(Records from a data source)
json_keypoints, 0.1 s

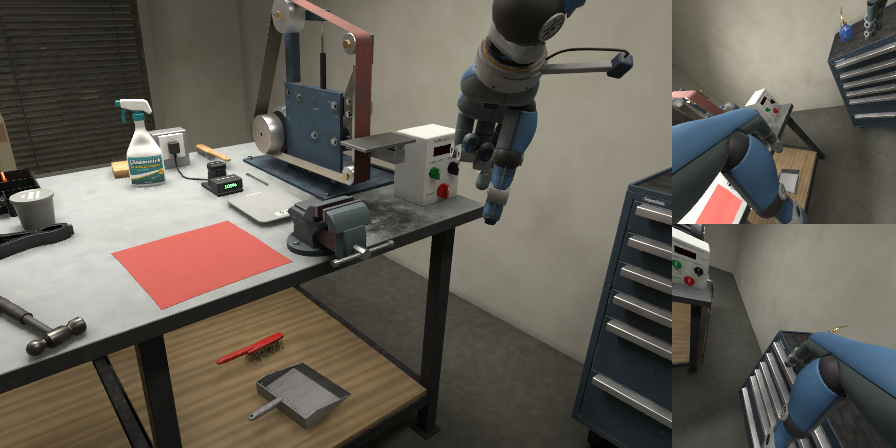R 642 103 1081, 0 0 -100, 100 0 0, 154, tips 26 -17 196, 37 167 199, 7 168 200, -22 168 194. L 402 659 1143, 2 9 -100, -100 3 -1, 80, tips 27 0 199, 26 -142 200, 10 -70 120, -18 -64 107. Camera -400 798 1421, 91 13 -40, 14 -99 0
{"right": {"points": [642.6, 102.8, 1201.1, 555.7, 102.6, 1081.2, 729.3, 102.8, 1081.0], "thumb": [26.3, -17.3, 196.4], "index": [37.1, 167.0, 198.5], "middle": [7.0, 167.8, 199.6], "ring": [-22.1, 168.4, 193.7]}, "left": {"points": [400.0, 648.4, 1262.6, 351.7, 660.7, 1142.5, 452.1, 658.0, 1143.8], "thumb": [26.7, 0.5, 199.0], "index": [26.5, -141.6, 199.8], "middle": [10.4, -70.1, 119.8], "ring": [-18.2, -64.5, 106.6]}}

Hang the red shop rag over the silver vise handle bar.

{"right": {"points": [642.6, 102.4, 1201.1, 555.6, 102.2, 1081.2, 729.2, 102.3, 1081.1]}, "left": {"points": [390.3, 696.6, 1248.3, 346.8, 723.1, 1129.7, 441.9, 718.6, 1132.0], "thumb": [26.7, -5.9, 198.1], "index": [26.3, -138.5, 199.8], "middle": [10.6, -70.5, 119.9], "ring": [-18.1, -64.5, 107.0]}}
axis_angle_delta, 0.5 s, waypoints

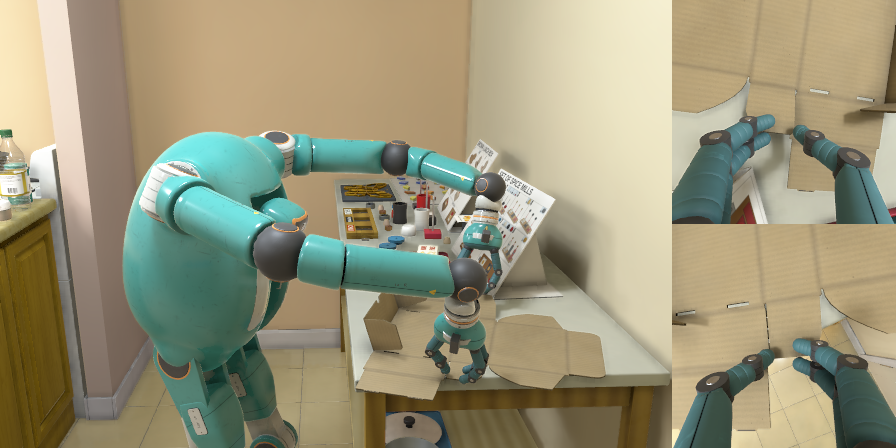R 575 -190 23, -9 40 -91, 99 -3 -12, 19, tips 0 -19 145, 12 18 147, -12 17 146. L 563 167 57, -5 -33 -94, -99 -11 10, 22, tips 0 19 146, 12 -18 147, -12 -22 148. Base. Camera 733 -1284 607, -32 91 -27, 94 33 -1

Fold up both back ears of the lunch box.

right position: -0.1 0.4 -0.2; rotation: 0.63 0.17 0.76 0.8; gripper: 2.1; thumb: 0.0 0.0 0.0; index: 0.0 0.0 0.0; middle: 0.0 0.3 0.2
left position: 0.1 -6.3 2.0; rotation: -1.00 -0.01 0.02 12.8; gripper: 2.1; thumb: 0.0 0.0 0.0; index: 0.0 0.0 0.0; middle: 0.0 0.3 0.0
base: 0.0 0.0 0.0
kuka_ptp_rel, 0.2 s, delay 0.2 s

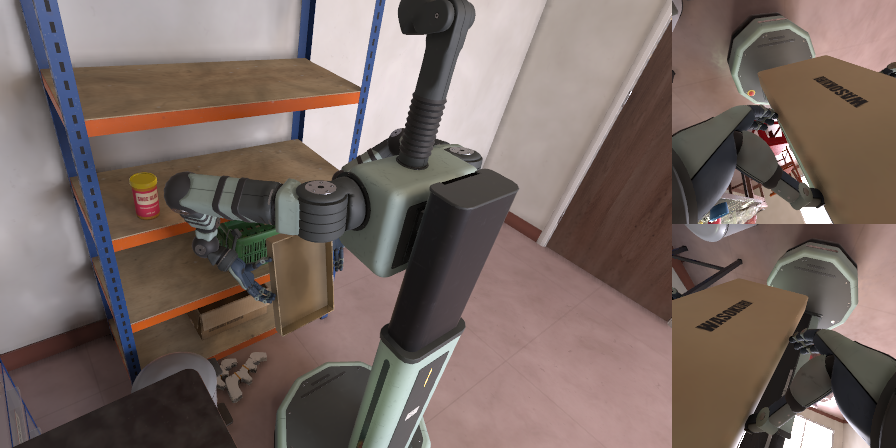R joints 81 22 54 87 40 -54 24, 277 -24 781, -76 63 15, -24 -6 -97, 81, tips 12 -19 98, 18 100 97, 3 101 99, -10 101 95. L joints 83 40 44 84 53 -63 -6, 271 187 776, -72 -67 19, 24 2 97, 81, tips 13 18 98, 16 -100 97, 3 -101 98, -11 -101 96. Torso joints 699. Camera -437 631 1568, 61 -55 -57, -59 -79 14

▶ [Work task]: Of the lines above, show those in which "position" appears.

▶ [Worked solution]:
right position: -0.1 0.4 -0.2; rotation: 0.63 0.17 0.76 0.8; gripper: 2.1; thumb: 0.0 0.0 0.0; index: 0.0 0.0 0.0; middle: 0.0 0.3 0.2
left position: 0.1 -6.3 2.0; rotation: -1.00 -0.01 0.02 12.8; gripper: 2.1; thumb: 0.0 0.0 0.0; index: 0.0 0.0 0.0; middle: 0.0 0.3 0.0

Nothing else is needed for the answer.